The approach taken towards reacceleration at NSCL involves slowing a high-energy beam by passing it through a solid degrader and bringing the ions to a stop, decreasing their initial spread of energy. The best-established stopping technology is the linear gas stopper – a tube of helium gas at pressures up to 1 bar. One important challenge, however, is to separate the desired isotopes from the many helium ions created during the stopping process. NSCL has already pioneered the use of these techniques to slow down isotopes produced by projectile fragmentation, allowing them to capture the isotopes in Penning traps for precision measurements.

In parallel, Georg Bollen and colleagues at NSCL are developing a cyclotron stopper, which should be quite effective for lighter isotopes. Instead of travelling along a tube of helium several metres long, the ions tangentially enter a gas tube where a magnetic field diverts them into a circular orbit. As they travel multiple times around the circumference, they lose energy and spiral toward the axis, where they can be collected. The compact geometry allows this to be done effectively in the tens of milliseconds needed to use short-lived isotopes. The NSCL team plans to explore both an advanced version of linear gas stopping and cyclotron gas stopping in the reacceleration project to evaluate how these steps contribute to the overall system.

Another enabling technology used for reacceleration is the breeding of high charges on the ions to get the maximum energy from limited acceleration voltage. The “classic” approach first accelerates singly charged ions, then passes them through foils to strip off electrons before further accelerating the multiply charged ions. This method – used, for example, in ISAC at TRIUMF – is robust and established, but creates a variety of charge states. Electron-cyclotron resonance plasmas, which are used in Japan and elsewhere for charge breeding, also create multiple charge states. Since only a single state can be selected, both of these techniques have an inherently limited efficiency in using precious rare isotopes.

NSCL will use a different breeder to increase the charges – namely the electron-beam ion trap, pioneered (as the EBIS) at REX-ISOLDE. Here, ions are electrostatically attracted to an intense electron beam as well as ionized by it. One advantage is that, by targeting stable electronic shells and selectively extracting charge states from the trap, the system can produce isotopes with a single high-charge state. “You can make use of noble-gas configuration – you get a nice enhancement in a single charge state,” explains Bollen.

Once the isotopes have high charges, they are reaccelerated using a standard superconducting linear accelerator. The initial plans at NSCL call for relatively modest energies (around 3 MeV per nucleon) but more cavities can be added as needed to boost the energy. The system is designed for efficient processing of rare isotopes at each stage, as well as for the efficient transfer between successive stages.

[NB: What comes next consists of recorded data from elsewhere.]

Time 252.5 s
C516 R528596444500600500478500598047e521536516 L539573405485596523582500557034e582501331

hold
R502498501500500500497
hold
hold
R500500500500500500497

The technologies developed for this upgrade will provide important technical experience for the Facility for Rare Isotope Beams (FRIB), for which the US Department of Energy (DOE) has invited proposals. This machine would use a linear accelerator for the primary beam and provide higher initial isotope fluxes than the current cyclotron source at NSCL, which could make more experiments (including on the neutron-rich side) possible. Researchers at NSCL, who will explore how well the various components of the reacceleration project can scale to higher beam currents, have already laid the groundwork for FRIB. In autumn 2007, the laboratory published a detailed white paper describing a next-generation facility based on a superconducting 200 MeV, 400 kW heavy-ion driver with the possibility of experiments using fast, stopped and reaccelerated beams. These are all elements required for FRIB.

Karsten Riisager of CERN acknowledges that the NSCL upgrade will complement existing capabilities, noting that no single technical approach is superior. Although ISOL-based facilities like CERN’s REX-ISOLDE usually supply higher beam current, “for some of the exotic beams, such as short-lived isotopes, NSCL may have an advantage”, he says. Some elements are not available at all using ISOL techniques. He notes, however, that NSCL provides only nuclei lighter than about the mass of tin. “We [ISOLDE] are the only place right now where you have the very heavy nuclei reaccelerated.”

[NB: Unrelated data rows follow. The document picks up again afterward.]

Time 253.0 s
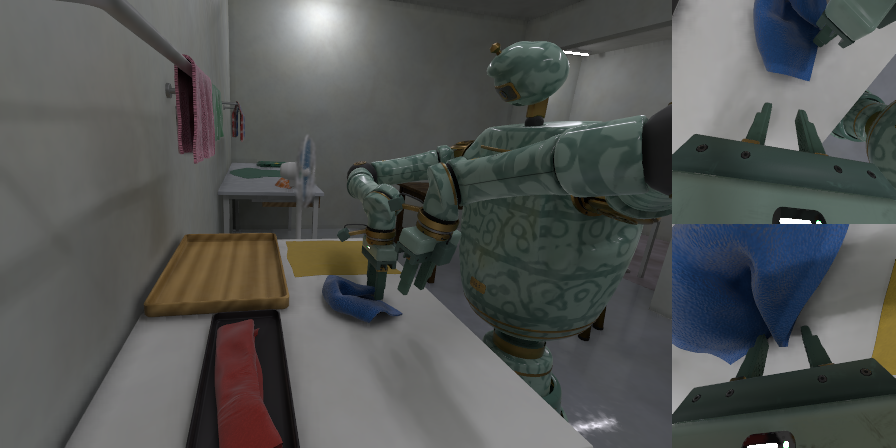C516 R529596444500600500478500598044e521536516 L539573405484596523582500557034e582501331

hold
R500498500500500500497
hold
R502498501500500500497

Bollen, who served as ISOLDE group leader in the late-1990s, and who plays a leading role at NSCL, is optimistic about the technology and science that the upgrade will enable. “We will produce reaccelerated beams which are not accessible at other facilities anywhere in the world now,” he says. Adds Gelbke: “History has taught us that new and unique tools often go hand in hand with new discoveries – and lead to further refinements based on the unique experience gained.”